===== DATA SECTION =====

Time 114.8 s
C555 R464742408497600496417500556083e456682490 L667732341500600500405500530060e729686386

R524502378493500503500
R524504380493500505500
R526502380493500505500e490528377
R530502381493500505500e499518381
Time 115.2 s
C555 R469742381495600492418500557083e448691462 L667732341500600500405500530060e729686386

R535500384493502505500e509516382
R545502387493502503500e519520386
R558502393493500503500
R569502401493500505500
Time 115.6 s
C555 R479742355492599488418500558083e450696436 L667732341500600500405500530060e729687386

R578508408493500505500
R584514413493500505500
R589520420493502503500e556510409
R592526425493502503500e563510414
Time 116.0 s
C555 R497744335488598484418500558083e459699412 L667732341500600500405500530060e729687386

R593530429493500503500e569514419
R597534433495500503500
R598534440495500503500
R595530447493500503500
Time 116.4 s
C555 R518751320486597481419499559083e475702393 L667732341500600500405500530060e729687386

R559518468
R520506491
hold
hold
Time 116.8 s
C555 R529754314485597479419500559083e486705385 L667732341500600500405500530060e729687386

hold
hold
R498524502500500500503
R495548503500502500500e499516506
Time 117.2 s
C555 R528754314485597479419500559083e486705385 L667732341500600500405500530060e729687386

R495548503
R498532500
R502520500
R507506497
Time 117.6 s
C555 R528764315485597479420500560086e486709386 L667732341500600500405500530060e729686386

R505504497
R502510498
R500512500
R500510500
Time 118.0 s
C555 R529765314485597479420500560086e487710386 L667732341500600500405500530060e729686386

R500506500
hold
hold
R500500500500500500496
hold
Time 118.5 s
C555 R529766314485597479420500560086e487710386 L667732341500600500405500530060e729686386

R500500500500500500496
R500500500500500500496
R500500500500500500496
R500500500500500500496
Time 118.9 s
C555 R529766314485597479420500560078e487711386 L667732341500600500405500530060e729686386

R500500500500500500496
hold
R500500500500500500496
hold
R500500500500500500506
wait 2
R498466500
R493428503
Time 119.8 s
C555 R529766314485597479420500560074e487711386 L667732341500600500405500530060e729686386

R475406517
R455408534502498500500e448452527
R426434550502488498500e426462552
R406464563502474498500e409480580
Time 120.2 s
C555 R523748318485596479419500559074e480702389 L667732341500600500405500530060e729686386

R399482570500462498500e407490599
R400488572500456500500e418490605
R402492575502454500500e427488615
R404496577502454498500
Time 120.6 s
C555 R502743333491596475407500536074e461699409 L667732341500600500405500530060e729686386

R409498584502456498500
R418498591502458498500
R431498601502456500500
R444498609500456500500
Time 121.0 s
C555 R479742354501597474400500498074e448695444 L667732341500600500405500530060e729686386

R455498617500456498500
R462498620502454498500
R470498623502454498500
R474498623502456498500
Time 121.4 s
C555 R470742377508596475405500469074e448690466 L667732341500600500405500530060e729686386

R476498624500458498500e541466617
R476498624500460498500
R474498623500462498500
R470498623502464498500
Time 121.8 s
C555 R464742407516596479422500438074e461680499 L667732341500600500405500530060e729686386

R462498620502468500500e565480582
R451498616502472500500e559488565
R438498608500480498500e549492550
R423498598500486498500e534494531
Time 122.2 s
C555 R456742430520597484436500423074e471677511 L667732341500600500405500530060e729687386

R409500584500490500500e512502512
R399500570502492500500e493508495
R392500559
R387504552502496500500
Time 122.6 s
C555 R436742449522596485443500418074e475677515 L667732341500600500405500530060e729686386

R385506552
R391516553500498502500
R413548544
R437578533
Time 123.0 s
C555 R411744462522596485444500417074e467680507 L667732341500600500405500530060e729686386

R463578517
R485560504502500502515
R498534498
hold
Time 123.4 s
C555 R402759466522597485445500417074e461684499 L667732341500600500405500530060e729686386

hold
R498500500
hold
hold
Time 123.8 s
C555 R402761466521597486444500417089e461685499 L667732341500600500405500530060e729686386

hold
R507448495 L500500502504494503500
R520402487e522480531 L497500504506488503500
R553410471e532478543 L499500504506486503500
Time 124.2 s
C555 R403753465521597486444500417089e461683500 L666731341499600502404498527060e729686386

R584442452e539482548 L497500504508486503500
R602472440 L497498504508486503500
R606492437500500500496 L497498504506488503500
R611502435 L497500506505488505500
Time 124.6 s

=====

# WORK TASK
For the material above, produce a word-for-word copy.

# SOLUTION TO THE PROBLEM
Time 114.8 s
C555 R464742408497600496417500556083e456682490 L667732341500600500405500530060e729686386

R524502378493500503500
R524504380493500505500
R526502380493500505500e490528377
R530502381493500505500e499518381
Time 115.2 s
C555 R469742381495600492418500557083e448691462 L667732341500600500405500530060e729686386

R535500384493502505500e509516382
R545502387493502503500e519520386
R558502393493500503500
R569502401493500505500
Time 115.6 s
C555 R479742355492599488418500558083e450696436 L667732341500600500405500530060e729687386

R578508408493500505500
R584514413493500505500
R589520420493502503500e556510409
R592526425493502503500e563510414
Time 116.0 s
C555 R497744335488598484418500558083e459699412 L667732341500600500405500530060e729687386

R593530429493500503500e569514419
R597534433495500503500
R598534440495500503500
R595530447493500503500
Time 116.4 s
C555 R518751320486597481419499559083e475702393 L667732341500600500405500530060e729687386

R559518468
R520506491
hold
hold
Time 116.8 s
C555 R529754314485597479419500559083e486705385 L667732341500600500405500530060e729687386

hold
hold
R498524502500500500503
R495548503500502500500e499516506
Time 117.2 s
C555 R528754314485597479419500559083e486705385 L667732341500600500405500530060e729687386

R495548503
R498532500
R502520500
R507506497
Time 117.6 s
C555 R528764315485597479420500560086e486709386 L667732341500600500405500530060e729686386

R505504497
R502510498
R500512500
R500510500
Time 118.0 s
C555 R529765314485597479420500560086e487710386 L667732341500600500405500530060e729686386

R500506500
hold
hold
R500500500500500500496
hold
Time 118.5 s
C555 R529766314485597479420500560086e487710386 L667732341500600500405500530060e729686386

R500500500500500500496
R500500500500500500496
R500500500500500500496
R500500500500500500496
Time 118.9 s
C555 R529766314485597479420500560078e487711386 L667732341500600500405500530060e729686386

R500500500500500500496
hold
R500500500500500500496
hold
R500500500500500500506
wait 2
R498466500
R493428503
Time 119.8 s
C555 R529766314485597479420500560074e487711386 L667732341500600500405500530060e729686386

R475406517
R455408534502498500500e448452527
R426434550502488498500e426462552
R406464563502474498500e409480580
Time 120.2 s
C555 R523748318485596479419500559074e480702389 L667732341500600500405500530060e729686386

R399482570500462498500e407490599
R400488572500456500500e418490605
R402492575502454500500e427488615
R404496577502454498500
Time 120.6 s
C555 R502743333491596475407500536074e461699409 L667732341500600500405500530060e729686386

R409498584502456498500
R418498591502458498500
R431498601502456500500
R444498609500456500500
Time 121.0 s
C555 R479742354501597474400500498074e448695444 L667732341500600500405500530060e729686386

R455498617500456498500
R462498620502454498500
R470498623502454498500
R474498623502456498500
Time 121.4 s
C555 R470742377508596475405500469074e448690466 L667732341500600500405500530060e729686386

R476498624500458498500e541466617
R476498624500460498500
R474498623500462498500
R470498623502464498500
Time 121.8 s
C555 R464742407516596479422500438074e461680499 L667732341500600500405500530060e729686386

R462498620502468500500e565480582
R451498616502472500500e559488565
R438498608500480498500e549492550
R423498598500486498500e534494531
Time 122.2 s
C555 R456742430520597484436500423074e471677511 L667732341500600500405500530060e729687386

R409500584500490500500e512502512
R399500570502492500500e493508495
R392500559
R387504552502496500500
Time 122.6 s
C555 R436742449522596485443500418074e475677515 L667732341500600500405500530060e729686386

R385506552
R391516553500498502500
R413548544
R437578533
Time 123.0 s
C555 R411744462522596485444500417074e467680507 L667732341500600500405500530060e729686386

R463578517
R485560504502500502515
R498534498
hold
Time 123.4 s
C555 R402759466522597485445500417074e461684499 L667732341500600500405500530060e729686386

hold
R498500500
hold
hold
Time 123.8 s
C555 R402761466521597486444500417089e461685499 L667732341500600500405500530060e729686386

hold
R507448495 L500500502504494503500
R520402487e522480531 L497500504506488503500
R553410471e532478543 L499500504506486503500
Time 124.2 s
C555 R403753465521597486444500417089e461683500 L666731341499600502404498527060e729686386

R584442452e539482548 L497500504508486503500
R602472440 L497498504508486503500
R606492437500500500496 L497498504506488503500
R611502435 L497500506505488505500
Time 124.6 s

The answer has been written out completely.